On Mon, Mar 22, 2004 at 12:29:39AM -0800, John Obi wrote:
Hello,
Do you see any issue between UUNet and TeleGlobe in East coast?
No.
10 POS6-0.BR3.DCA6.ALTER.NET (152.63.38.117) 82.8 ms 82.6 ms 82.6 ms 11 204.255.174.198 (204.255.174.198) 84.0 ms 84.0 ms 84.0 ms 12 if-2-0.core2.Newark.Teleglobe.net (64.86.83.213) 348 ms (ttl=236!) 348 ms (ttl=236!) 349 ms
First off, the actual border between UU and Teleglobe is between hops 10 and 11. Since the IP block for the /30 is owned by UU, Teleglobe probably (either intentionally or unintentionally) did not exchange the PTR info w/UU. You can tell this a couple of ways: a) UU's "BR" router designation (Border Router) b) The lack of the "ix" name on the first Teleglobe interface you see c) 204.255.174.197 == POS2-3.BR3.DCA6.ALTER.NET The rest, without knowing anything about Teleglobe's infrastructure in particular, looks like a Cisco MPLS-ism.

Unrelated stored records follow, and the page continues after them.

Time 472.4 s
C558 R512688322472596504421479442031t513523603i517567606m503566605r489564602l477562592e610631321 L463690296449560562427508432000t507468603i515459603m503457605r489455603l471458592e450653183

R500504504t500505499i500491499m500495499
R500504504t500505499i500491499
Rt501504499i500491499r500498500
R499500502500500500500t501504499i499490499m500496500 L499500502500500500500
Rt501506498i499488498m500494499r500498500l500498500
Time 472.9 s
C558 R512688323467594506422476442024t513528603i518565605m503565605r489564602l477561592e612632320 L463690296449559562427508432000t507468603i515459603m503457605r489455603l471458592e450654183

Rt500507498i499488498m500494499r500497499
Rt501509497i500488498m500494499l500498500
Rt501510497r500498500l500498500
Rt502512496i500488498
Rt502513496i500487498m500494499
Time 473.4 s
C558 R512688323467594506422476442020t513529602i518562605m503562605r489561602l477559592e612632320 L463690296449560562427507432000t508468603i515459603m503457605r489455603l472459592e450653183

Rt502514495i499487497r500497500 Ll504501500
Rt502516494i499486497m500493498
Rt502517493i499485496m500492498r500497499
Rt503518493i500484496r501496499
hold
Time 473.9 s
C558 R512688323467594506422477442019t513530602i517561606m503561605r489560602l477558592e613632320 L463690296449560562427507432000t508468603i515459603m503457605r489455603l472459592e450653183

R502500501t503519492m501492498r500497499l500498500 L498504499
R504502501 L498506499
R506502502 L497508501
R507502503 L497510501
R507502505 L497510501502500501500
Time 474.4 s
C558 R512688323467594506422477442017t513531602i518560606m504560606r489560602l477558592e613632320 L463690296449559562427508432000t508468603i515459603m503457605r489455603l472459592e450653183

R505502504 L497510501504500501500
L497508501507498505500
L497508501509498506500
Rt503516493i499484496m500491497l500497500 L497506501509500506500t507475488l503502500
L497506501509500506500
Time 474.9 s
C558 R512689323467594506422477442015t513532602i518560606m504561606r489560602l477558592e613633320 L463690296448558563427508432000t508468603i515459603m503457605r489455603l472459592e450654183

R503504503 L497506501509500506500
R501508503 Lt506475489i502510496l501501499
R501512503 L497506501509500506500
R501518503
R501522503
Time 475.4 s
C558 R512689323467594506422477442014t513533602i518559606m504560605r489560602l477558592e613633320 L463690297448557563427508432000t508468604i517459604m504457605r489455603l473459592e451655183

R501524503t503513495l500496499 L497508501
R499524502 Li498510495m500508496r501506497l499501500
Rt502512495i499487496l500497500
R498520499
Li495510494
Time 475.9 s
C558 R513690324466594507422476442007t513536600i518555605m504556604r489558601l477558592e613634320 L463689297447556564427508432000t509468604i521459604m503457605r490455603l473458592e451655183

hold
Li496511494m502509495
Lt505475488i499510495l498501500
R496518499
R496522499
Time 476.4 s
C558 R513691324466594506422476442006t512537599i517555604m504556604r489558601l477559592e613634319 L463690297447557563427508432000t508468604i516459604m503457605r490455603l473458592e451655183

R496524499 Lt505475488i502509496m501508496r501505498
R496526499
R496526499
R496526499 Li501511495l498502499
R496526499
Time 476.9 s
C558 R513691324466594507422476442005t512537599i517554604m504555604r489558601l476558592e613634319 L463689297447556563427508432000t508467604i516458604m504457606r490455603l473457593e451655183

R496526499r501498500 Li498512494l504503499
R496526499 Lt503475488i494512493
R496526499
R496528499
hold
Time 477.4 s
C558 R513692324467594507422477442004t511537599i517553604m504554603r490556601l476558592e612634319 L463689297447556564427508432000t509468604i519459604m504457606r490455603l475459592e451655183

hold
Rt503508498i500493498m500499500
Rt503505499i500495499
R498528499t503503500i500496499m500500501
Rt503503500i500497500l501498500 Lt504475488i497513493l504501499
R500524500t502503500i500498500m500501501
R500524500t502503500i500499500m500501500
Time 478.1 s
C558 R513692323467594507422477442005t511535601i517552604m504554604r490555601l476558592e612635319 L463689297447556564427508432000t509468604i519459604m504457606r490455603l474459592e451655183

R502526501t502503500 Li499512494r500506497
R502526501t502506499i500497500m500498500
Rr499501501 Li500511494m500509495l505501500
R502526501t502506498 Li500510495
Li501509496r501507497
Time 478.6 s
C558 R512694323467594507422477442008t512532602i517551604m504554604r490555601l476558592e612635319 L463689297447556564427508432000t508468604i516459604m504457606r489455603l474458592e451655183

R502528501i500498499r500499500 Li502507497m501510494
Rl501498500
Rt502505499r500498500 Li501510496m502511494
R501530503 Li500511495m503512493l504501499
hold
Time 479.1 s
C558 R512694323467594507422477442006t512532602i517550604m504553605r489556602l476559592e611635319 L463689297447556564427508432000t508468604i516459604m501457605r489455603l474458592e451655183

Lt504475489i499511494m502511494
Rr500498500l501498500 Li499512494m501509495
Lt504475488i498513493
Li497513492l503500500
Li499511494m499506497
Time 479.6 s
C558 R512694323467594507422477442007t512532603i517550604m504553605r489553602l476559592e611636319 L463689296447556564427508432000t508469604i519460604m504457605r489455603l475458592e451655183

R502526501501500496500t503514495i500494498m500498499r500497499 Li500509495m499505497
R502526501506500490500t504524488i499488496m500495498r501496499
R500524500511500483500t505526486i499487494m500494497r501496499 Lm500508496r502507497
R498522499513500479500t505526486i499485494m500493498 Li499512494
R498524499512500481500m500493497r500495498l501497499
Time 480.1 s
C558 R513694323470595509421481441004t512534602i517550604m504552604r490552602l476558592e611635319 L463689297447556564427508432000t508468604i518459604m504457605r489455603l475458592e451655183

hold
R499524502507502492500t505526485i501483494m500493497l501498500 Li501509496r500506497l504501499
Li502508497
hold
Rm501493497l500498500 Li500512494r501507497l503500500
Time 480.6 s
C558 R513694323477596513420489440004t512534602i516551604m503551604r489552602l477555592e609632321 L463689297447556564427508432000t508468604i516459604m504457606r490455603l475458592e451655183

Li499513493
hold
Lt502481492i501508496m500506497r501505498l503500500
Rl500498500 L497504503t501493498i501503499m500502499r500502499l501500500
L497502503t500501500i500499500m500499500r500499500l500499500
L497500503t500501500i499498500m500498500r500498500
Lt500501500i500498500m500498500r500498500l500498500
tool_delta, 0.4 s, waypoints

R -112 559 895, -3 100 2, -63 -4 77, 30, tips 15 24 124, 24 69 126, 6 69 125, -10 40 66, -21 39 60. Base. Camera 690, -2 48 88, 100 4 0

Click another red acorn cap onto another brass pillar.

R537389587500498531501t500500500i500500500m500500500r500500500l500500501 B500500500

When decrementing ttl through the lsp is turned on, you see the latency for the end of the tunnel on every reply. Since the rtt is a) consistant for every hop afterwards, and b) ends in a place where that rtt makes sense, it is a dead giveaway:
18 if-8-0-0.bb1.HongKong.Teleglobe.net (64.86.80.129) 352 ms (ttl=240!) 353 ms (ttl=240!) 352 ms (ttl=240!)